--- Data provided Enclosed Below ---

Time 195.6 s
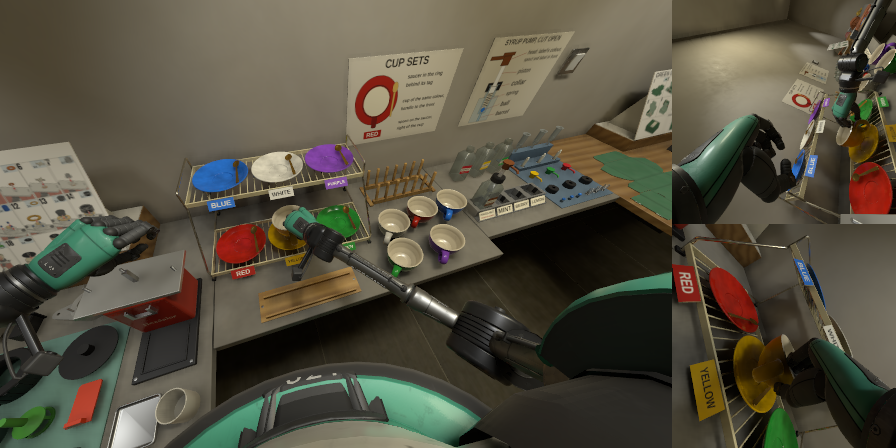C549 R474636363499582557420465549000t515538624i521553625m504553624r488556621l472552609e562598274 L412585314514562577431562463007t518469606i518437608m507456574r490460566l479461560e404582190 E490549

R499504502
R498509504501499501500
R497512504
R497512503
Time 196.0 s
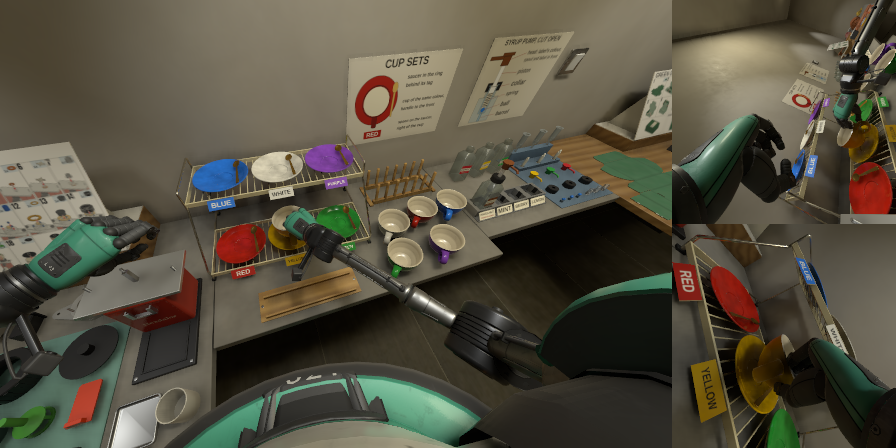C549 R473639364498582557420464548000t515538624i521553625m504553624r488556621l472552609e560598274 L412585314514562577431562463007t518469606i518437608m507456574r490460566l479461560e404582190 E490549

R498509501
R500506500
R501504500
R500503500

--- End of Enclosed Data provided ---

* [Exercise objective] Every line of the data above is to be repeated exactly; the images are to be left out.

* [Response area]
Time 195.6 s
C549 R474636363499582557420465549000t515538624i521553625m504553624r488556621l472552609e562598274 L412585314514562577431562463007t518469606i518437608m507456574r490460566l479461560e404582190 E490549

R499504502
R498509504501499501500
R497512504
R497512503
Time 196.0 s
C549 R473639364498582557420464548000t515538624i521553625m504553624r488556621l472552609e560598274 L412585314514562577431562463007t518469606i518437608m507456574r490460566l479461560e404582190 E490549

R498509501
R500506500
R501504500
R500503500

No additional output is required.